Milan, Montella: “Sono legato a Firenze. Bertolacci? Lungo stop”

montella1

Il tecnico del Milan, Vincenzo Montella, ha parlato in conferenza stampa alla vigilia della partita contro la Fiorentina. Ecco le sue parole:

Sulla campagna acquisti:
A Firenze il primo anno cambiammo 18 giocatori, ma alla società interessava riconquistare i tifosi attraverso il gioco, al Milan sono molto motivato, sono felice di lavorare con questi calciatori, per me è stimolante“.

Sul congedo a Firenze:
Mi è dispiaciuto molto perchè penso di essere stato corretto con la società. Sapendo le capacità di investimento e di strategie per il futuro mi sono sentito di andare via. Però sono stato sincero, per me era finito un ciclo con la Fiorentina. Credo che bisogna essere motivati per allenare una squadra e io non ero in quelle condizioni. C’è stato un rapporto splendido a Firenze“.

Sugli acquisti:
“Gomez ha giocato, Sosa ha giocato, Pasalic no perchè si sta allenando con continuità ma veniva da 5 mesi in cui aveva giocato poco“.

Su Calabria:
Giovane importante, è stata una scelta condivisa con la società di trattenerlo perchè ha grosse potenzialità, nonostante la concorrenza sulle fasce“.

Su Bacca:
Penso solo a come sfruttarlo al meglio, spero di dargli istruzioni di come sfruttare la squadra“.

Su Berlusconi:
E’ contento del nostro lavoro“.

Su Bertolacci:
Rispecchia le caratteristiche giuste per stare nel nostro contesto purtroppo l’infortunio è lungo, nelle prime settimane stava crescendo. E’ un’assenza che dispiace, nella prossima settimana, lui Mati e Zapata faranno ulteriori controlli“.

Su Firenze:
Ritorno volentieri, poi dopo mi fermo anche in città a prescindere dall’esito della gara. Sono legato alla città, ho tanti amici. Sono felice di ritornarci“.

Su Bacca:
Se ha più collaborazione può esprimersi meglio, negli ultimi 30 metri devono avere libertà di interpretazione ma devono essere anche posizionati nel modo giusto. Sta crescendo molto come gli altri ragazzi“.

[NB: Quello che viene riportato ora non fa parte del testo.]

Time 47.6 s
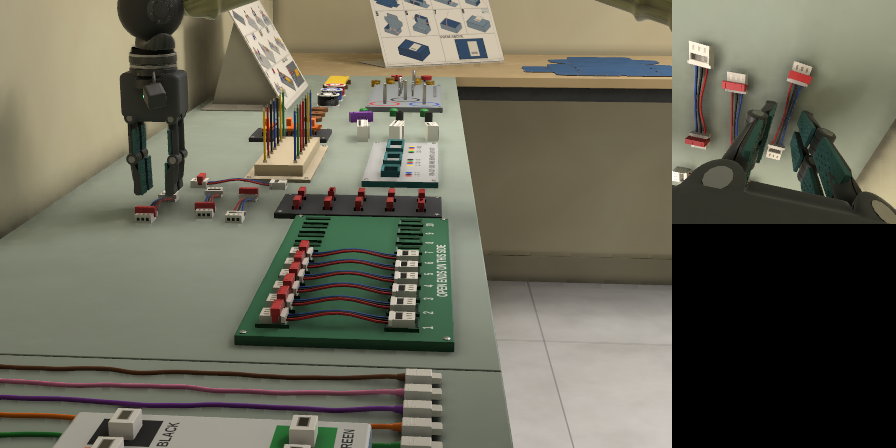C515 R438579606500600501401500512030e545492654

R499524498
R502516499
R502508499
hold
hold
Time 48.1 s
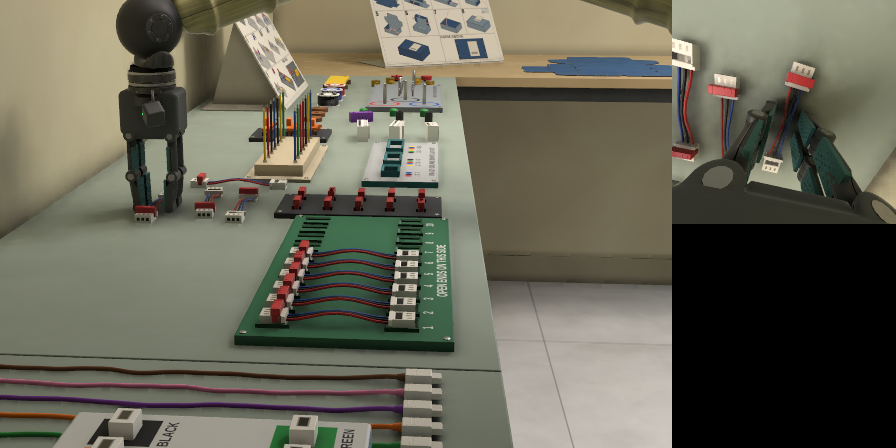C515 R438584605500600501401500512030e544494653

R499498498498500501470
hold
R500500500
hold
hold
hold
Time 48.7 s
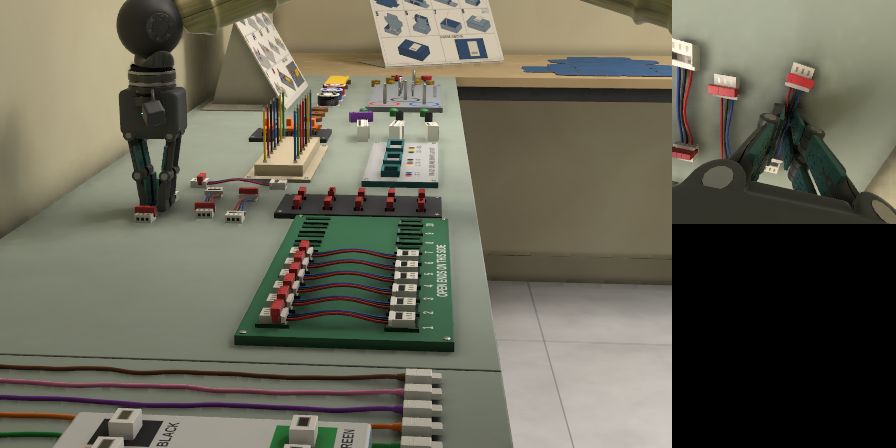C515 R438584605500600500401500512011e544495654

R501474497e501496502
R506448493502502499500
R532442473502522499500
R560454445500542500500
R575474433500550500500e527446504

Sulle parole di Borja Valero:
Ci siamo tolti insieme tante soddisfazioni, è stato il simbolo della squadra che allenavo, c’è un grande rapporto“.

Sul gioco:
La presunzione è dare qualcosa in più a livello di gioco, sono ottimista perchè genere anche energia ai giocatori. Ero, sono e sarò ottimista“.

Sul Milan giovane:
Un allenatore è contento a prescindere di vincere, se poi lo fa con i giovani allora si è molto fieri, e deve esserlo anche i club. L’allenatore poi può sfruttare questa base di giovani e portarli avanti“.

Sulla gara con la Fiorentina:
Siamo concentrati su questa gara difficile, forse più complicata rispetto a Lazio e Samp, difficoltà alta e dobbiamo essere pronti, possiamo vedere quanto la squadra stia crescendo“.